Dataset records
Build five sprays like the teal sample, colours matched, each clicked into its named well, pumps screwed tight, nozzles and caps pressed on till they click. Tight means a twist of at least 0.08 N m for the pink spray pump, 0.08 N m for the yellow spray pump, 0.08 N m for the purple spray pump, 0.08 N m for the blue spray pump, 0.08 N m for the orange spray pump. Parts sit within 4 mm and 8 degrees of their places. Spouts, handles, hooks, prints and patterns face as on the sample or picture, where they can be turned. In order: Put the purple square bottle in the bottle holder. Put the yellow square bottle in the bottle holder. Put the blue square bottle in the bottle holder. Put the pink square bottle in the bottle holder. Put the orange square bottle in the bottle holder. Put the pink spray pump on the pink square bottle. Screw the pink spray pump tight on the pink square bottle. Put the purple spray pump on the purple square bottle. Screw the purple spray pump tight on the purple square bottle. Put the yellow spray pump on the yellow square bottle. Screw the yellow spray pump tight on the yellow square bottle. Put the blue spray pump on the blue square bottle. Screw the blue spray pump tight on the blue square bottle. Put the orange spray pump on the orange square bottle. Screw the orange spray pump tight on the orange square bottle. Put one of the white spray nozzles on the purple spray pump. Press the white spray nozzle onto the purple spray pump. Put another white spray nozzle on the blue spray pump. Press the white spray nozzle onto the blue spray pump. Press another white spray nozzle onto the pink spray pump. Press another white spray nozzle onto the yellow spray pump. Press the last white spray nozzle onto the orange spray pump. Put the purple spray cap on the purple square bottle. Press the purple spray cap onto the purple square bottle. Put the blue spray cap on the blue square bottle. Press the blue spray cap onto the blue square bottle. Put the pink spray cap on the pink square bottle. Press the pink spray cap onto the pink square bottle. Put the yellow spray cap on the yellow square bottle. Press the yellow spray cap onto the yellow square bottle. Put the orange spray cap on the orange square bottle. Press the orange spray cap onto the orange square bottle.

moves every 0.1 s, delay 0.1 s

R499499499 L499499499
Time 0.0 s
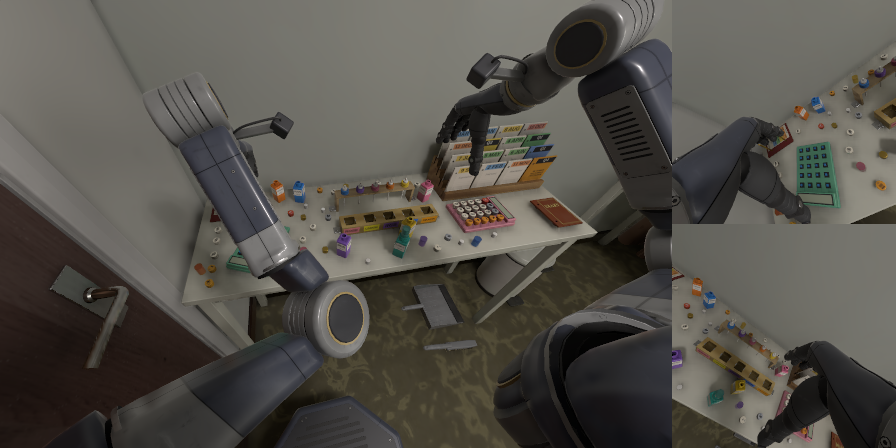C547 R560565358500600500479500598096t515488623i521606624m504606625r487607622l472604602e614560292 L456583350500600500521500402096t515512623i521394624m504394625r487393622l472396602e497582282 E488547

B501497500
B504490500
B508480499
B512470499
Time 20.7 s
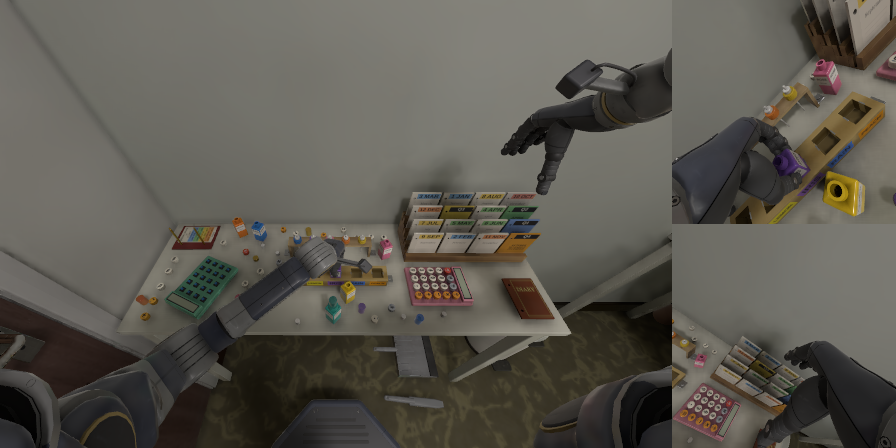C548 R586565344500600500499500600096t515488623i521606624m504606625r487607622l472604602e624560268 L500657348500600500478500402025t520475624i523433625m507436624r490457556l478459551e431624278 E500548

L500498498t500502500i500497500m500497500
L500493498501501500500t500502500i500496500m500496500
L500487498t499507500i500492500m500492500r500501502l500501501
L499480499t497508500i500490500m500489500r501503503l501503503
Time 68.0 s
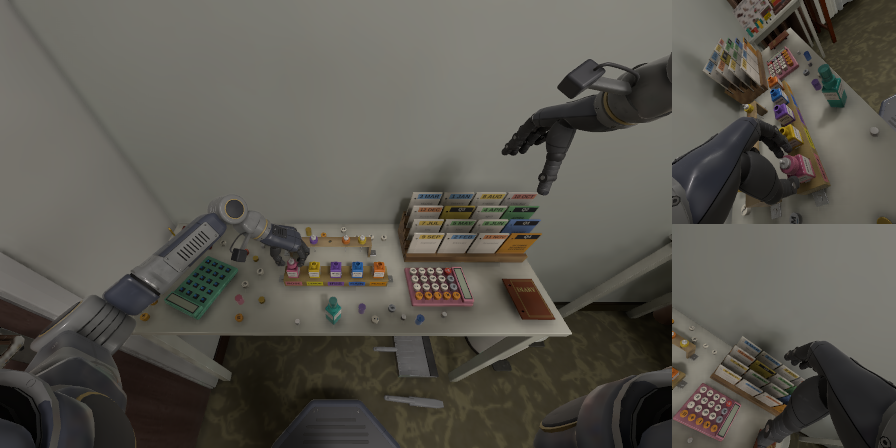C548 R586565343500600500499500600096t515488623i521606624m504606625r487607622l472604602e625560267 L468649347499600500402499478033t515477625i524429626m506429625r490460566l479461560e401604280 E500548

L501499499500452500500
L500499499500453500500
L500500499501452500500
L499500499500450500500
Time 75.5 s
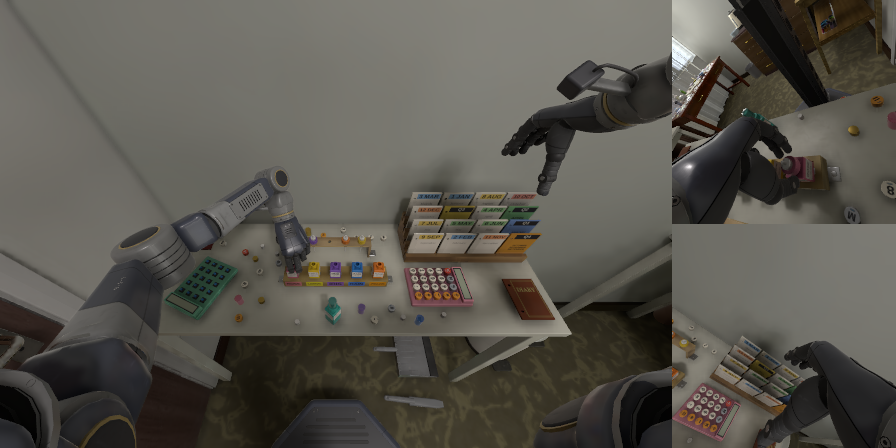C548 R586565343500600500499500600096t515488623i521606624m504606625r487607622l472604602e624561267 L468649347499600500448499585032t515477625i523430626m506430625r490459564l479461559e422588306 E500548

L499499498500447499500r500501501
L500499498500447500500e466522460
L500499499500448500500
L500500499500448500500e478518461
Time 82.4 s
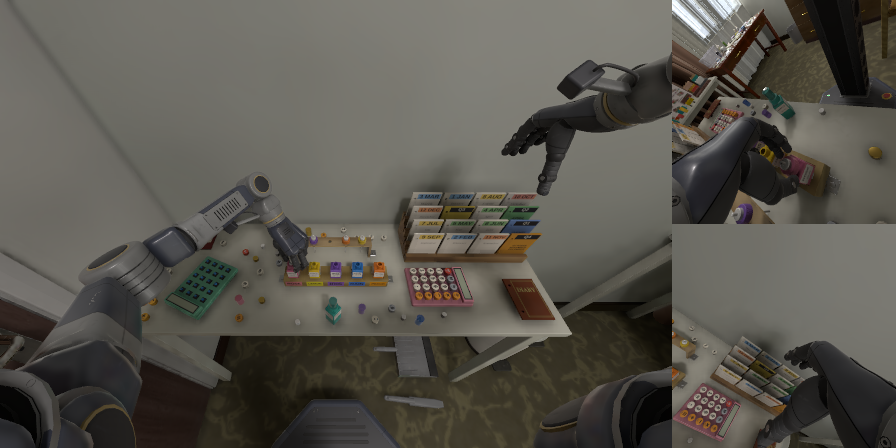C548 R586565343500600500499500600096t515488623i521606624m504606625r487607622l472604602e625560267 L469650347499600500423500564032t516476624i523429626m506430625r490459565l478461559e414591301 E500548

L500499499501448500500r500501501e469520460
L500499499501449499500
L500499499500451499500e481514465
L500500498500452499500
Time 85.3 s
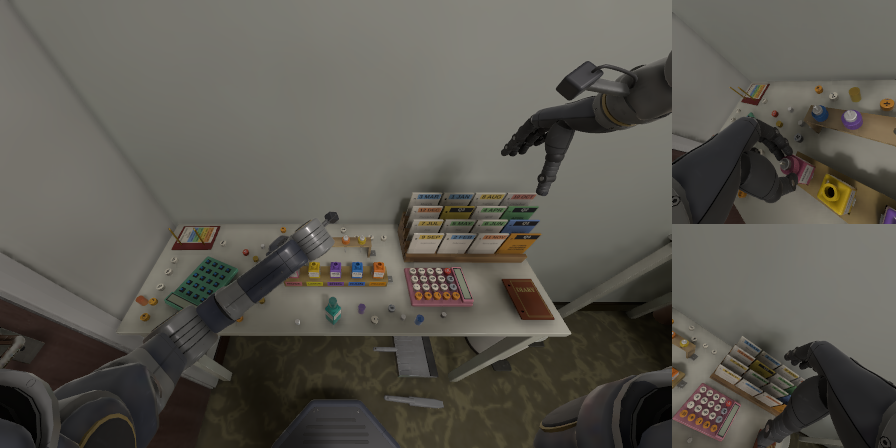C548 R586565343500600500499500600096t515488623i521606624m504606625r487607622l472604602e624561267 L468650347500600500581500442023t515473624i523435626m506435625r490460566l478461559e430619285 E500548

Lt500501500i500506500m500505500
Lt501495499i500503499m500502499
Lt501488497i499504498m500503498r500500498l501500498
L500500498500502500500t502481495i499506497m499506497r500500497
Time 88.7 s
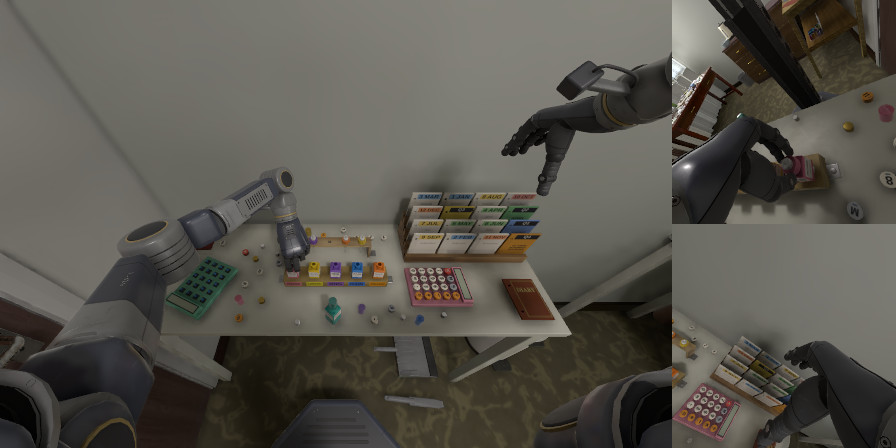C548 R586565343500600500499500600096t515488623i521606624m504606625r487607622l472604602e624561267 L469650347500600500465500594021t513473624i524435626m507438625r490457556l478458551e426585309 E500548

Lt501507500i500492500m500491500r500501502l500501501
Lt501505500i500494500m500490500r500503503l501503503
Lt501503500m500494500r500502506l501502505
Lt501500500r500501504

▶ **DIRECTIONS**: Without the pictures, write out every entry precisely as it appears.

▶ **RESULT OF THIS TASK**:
Build five sprays like the teal sample, colours matched, each clicked into its named well, pumps screwed tight, nozzles and caps pressed on till they click. Tight means a twist of at least 0.08 N m for the pink spray pump, 0.08 N m for the yellow spray pump, 0.08 N m for the purple spray pump, 0.08 N m for the blue spray pump, 0.08 N m for the orange spray pump. Parts sit within 4 mm and 8 degrees of their places. Spouts, handles, hooks, prints and patterns face as on the sample or picture, where they can be turned. In order: Put the purple square bottle in the bottle holder. Put the yellow square bottle in the bottle holder. Put the blue square bottle in the bottle holder. Put the pink square bottle in the bottle holder. Put the orange square bottle in the bottle holder. Put the pink spray pump on the pink square bottle. Screw the pink spray pump tight on the pink square bottle. Put the purple spray pump on the purple square bottle. Screw the purple spray pump tight on the purple square bottle. Put the yellow spray pump on the yellow square bottle. Screw the yellow spray pump tight on the yellow square bottle. Put the blue spray pump on the blue square bottle. Screw the blue spray pump tight on the blue square bottle. Put the orange spray pump on the orange square bottle. Screw the orange spray pump tight on the orange square bottle. Put one of the white spray nozzles on the purple spray pump. Press the white spray nozzle onto the purple spray pump. Put another white spray nozzle on the blue spray pump. Press the white spray nozzle onto the blue spray pump. Press another white spray nozzle onto the pink spray pump. Press another white spray nozzle onto the yellow spray pump. Press the last white spray nozzle onto the orange spray pump. Put the purple spray cap on the purple square bottle. Press the purple spray cap onto the purple square bottle. Put the blue spray cap on the blue square bottle. Press the blue spray cap onto the blue square bottle. Put the pink spray cap on the pink square bottle. Press the pink spray cap onto the pink square bottle. Put the yellow spray cap on the yellow square bottle. Press the yellow spray cap onto the yellow square bottle. Put the orange spray cap on the orange square bottle. Press the orange spray cap onto the orange square bottle.

moves every 0.1 s, delay 0.1 s

R499499499 L499499499
Time 0.0 s
C547 R560565358500600500479500598096t515488623i521606624m504606625r487607622l472604602e614560292 L456583350500600500521500402096t515512623i521394624m504394625r487393622l472396602e497582282 E488547

B501497500
B504490500
B508480499
B512470499
Time 20.7 s
C548 R586565344500600500499500600096t515488623i521606624m504606625r487607622l472604602e624560268 L500657348500600500478500402025t520475624i523433625m507436624r490457556l478459551e431624278 E500548

L500498498t500502500i500497500m500497500
L500493498501501500500t500502500i500496500m500496500
L500487498t499507500i500492500m500492500r500501502l500501501
L499480499t497508500i500490500m500489500r501503503l501503503
Time 68.0 s
C548 R586565343500600500499500600096t515488623i521606624m504606625r487607622l472604602e625560267 L468649347499600500402499478033t515477625i524429626m506429625r490460566l479461560e401604280 E500548

L501499499500452500500
L500499499500453500500
L500500499501452500500
L499500499500450500500
Time 75.5 s
C548 R586565343500600500499500600096t515488623i521606624m504606625r487607622l472604602e624561267 L468649347499600500448499585032t515477625i523430626m506430625r490459564l479461559e422588306 E500548

L499499498500447499500r500501501
L500499498500447500500e466522460
L500499499500448500500
L500500499500448500500e478518461
Time 82.4 s
C548 R586565343500600500499500600096t515488623i521606624m504606625r487607622l472604602e625560267 L469650347499600500423500564032t516476624i523429626m506430625r490459565l478461559e414591301 E500548

L500499499501448500500r500501501e469520460
L500499499501449499500
L500499499500451499500e481514465
L500500498500452499500
Time 85.3 s
C548 R586565343500600500499500600096t515488623i521606624m504606625r487607622l472604602e624561267 L468650347500600500581500442023t515473624i523435626m506435625r490460566l478461559e430619285 E500548

Lt500501500i500506500m500505500
Lt501495499i500503499m500502499
Lt501488497i499504498m500503498r500500498l501500498
L500500498500502500500t502481495i499506497m499506497r500500497
Time 88.7 s
C548 R586565343500600500499500600096t515488623i521606624m504606625r487607622l472604602e624561267 L469650347500600500465500594021t513473624i524435626m507438625r490457556l478458551e426585309 E500548

Lt501507500i500492500m500491500r500501502l500501501
Lt501505500i500494500m500490500r500503503l501503503
Lt501503500m500494500r500502506l501502505
Lt501500500r500501504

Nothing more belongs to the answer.